CHICAGO (CBS) -- It's back to the drawing board for attorneys in the stomach-churning body part brokering case affecting hundreds of Illinois families, thanks to a federal judge who just ground the case to a halt.

Lawyers were trying to reach a plea deal, and to many the judge's call was a surprising move.

RELATED: Some Families Who Say They Are Victims Of A Body Part Brokering Scheme Are Angry They May Not Be Part Of Case | Woman Wants Legislation After Her Father's Body Parts Were Sold In An Alleged Black Market Body Part Brokering Scheme

One man who has been part of CBS 2's coverage wrote a letter to the judge that might have made all the difference.

"Our voices have been silenced. Justice delayed and perhaps even denied," said John Butsch as he read the letter he wrote to U.S. District Judge Paul Borman.

The judge read the letter in open court.

"Your honor, please allow our voices to be recorded and heard," Butsch wrote.

And he did.

The father and son behind the Biological Resource Center of Illinois are facing the feds four years after the FBI's raid of their business.

That's four years Butsch and 289 other Illinois families have spent waiting.

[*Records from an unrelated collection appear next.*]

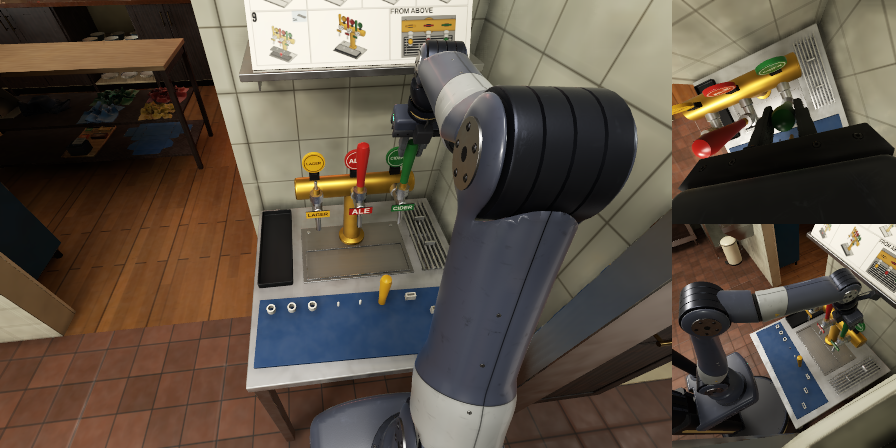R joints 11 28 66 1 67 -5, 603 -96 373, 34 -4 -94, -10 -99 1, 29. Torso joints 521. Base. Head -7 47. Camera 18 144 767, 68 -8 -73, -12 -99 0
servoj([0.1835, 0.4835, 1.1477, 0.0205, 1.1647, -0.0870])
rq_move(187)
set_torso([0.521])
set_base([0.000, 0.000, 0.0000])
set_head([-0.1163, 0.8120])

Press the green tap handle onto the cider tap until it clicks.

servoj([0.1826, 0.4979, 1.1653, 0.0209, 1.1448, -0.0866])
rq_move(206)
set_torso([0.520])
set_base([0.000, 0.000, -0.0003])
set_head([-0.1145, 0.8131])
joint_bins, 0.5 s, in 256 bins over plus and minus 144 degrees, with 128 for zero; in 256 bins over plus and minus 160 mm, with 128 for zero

His daughter, Alexandria, and those other families' loved ones' donated body parts are still in an FBI freezer.

"It was like a blow up courtroom," Butsch said.

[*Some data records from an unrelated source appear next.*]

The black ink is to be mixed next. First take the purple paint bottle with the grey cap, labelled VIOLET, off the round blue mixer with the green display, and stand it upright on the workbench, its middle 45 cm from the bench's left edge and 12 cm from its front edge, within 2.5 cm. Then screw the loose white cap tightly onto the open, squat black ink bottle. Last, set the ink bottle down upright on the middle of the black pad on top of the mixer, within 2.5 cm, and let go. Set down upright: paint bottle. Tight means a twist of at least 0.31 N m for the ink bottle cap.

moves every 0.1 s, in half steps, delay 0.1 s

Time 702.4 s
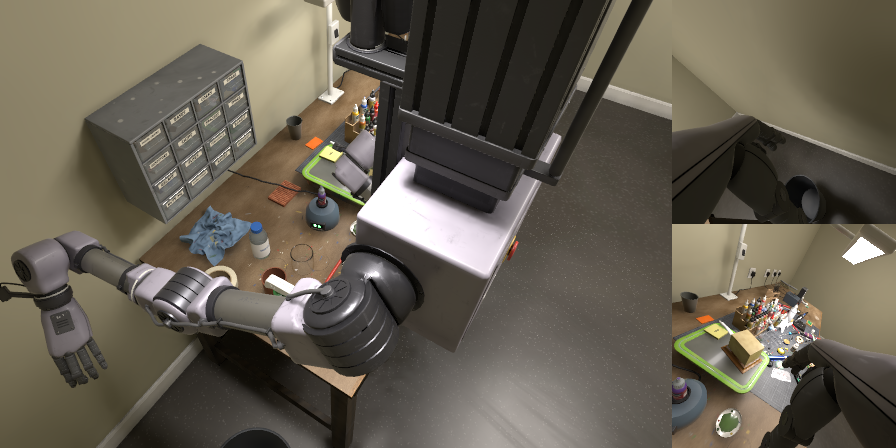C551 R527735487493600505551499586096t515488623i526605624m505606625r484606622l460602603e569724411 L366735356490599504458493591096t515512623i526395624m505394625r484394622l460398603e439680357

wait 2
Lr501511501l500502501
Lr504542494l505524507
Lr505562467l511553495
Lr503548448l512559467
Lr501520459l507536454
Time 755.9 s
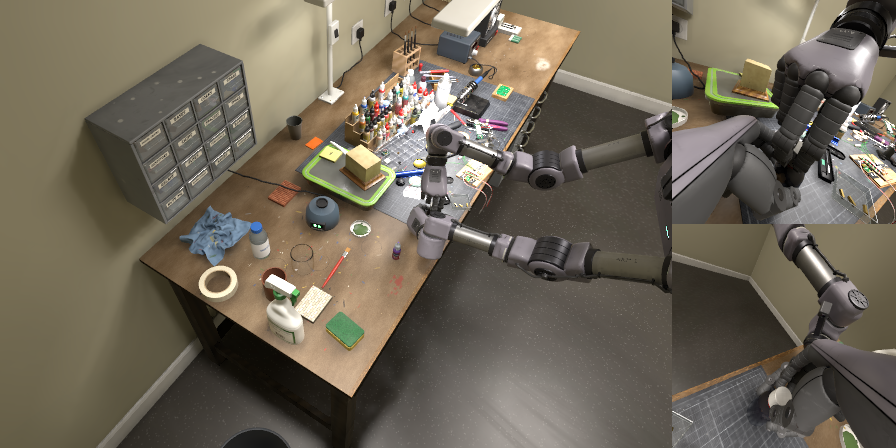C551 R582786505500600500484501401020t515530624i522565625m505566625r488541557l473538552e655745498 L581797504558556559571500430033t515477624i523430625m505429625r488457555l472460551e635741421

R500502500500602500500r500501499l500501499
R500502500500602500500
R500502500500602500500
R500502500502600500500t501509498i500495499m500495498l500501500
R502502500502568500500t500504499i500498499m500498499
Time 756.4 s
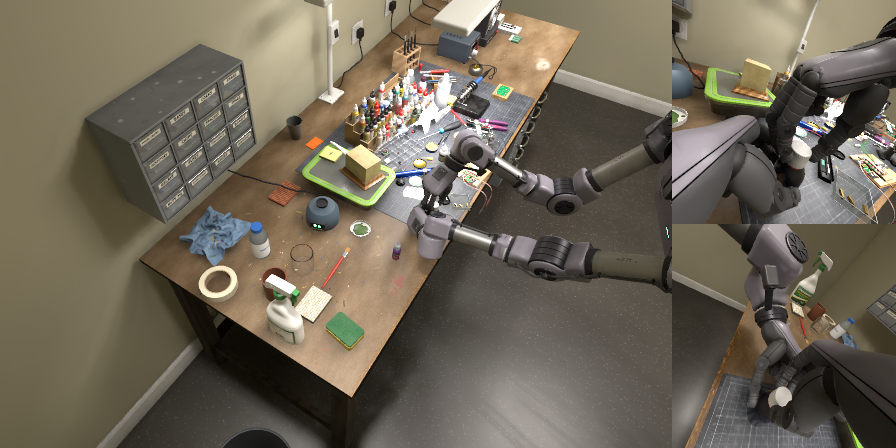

Donald Greene Sr. is charged with one count of wire fraud, which carries a possible 20-year sentence, but federal prosecutors recommended 21 to 27 months in the plea deal.

Greene's son is charged with misprision of a felony. He is accused of concealing the crime, which carries a possible three-year sentence, but probation was recommended.

"The judge said, 'There's no restitution is here? No, that's not going to fly,'" Butsch said.

Borman threw that plea deal out and told both sides to look at a new one, with a brief on the standing of the families.

A spokesperson for the United States Attorney's Office told CBS 2, "The government's filing will also address the victims' rights statutes and how the law applies or does not apply in relation to the individuals whose loved ones' body parts are being held by the FBI."

"I feel heard, but there's more to be said," Butsch said.

Borman also asked about a possible conflict of interest in the case, since both of the Greenes are represented by the same attorney.

The case is delayed for three weeks with a status conference set for July 22.